Abstract:
Objective: To explore the mural coronary artery in diastole late, according to law, and analyze the mural coronary artery in the middle of the early diastole, the degree of stenosis and MB coronary artery overall form as well as the correlation between the occurrence of atherosclerosis. Materials and methods: 754 cases of clinical suspected coronary heart disease(CHD) patients with coronary artery CT imaging, the independent workstation multilane reconstruction(MPR, CPR) blood vessels and myocardial spatial relationships, confirm the completeness of the myocardial bridge, in the judgment and the morphology of mural coronary artery: observation on the MPR like coronary take line all the way, and grouping, measuring wall in the reorganization of intracavitary imaging of coronary artery stenosis degree, and
t test between the two groups. According to MCA proximal presence of plaque formation is divided into patches and plaques group, the mural coronary artery stenosis degree respectively independent sample
t test between the two groups. The plaque group and the probability of occurrence of plaque composition Angle give four table chi-square test. Results: In a total of 754 subjects found in 81 cases of complete myocardial bridge. According to the MB thickness, can be divided into two groups: > 2 mm group and ≤ 2 mm group.

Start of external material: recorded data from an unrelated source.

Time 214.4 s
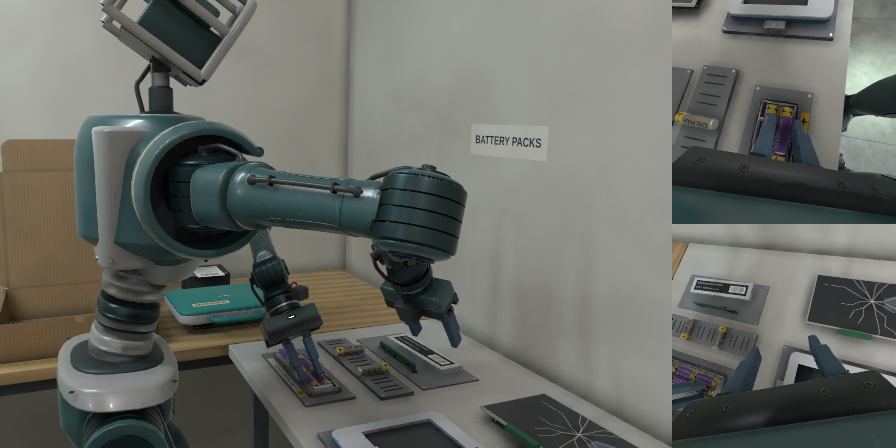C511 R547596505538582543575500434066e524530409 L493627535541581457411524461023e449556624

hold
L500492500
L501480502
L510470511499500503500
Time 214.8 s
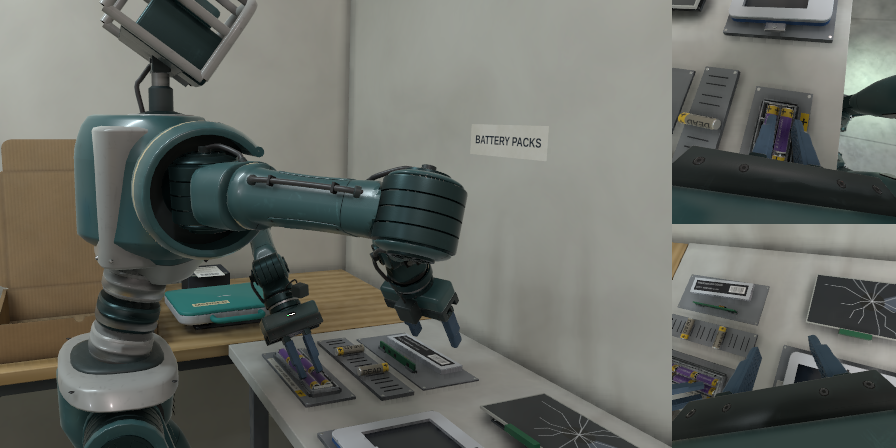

t test results between the two groups have statistically significant differences(
P < 0.05). The MB coronary artery course circuity, direction normal diastolic MCA stenosis degree is serious. Plaque and plaque group
t test results between the two groups have statistically significant differences(
P < 0.05). Plaque group and the Angle of circuitous probability table chi-square four grids has statistically significant difference(
P < 0.05). Patients in 81 cases of ECG, analysis of its static circuity-angulation group electrocardiogram ST-T period of change and the rate of angina pectoris occurred was obviously higher than that of normal group. Conclusion: The myocardial bridge could cause the development of atherosclerotic lesions. Diastolic MCA stenosis degree and load MB proximal coronary artery overall direction and presence of atherosclerotic plaques, circuity-angulation diastolic stenosis degree is greater than the normal group. Proximal have plaque diastolic more narrow than no plaque group. MCA proximal plaques, as a result of atherosclerosis, are more likely to happen as Angle circuity. Circuity angulation group client static ECG ST-T segment changes as well as the incidence of angina pectoris were higher than that of smooth arc group.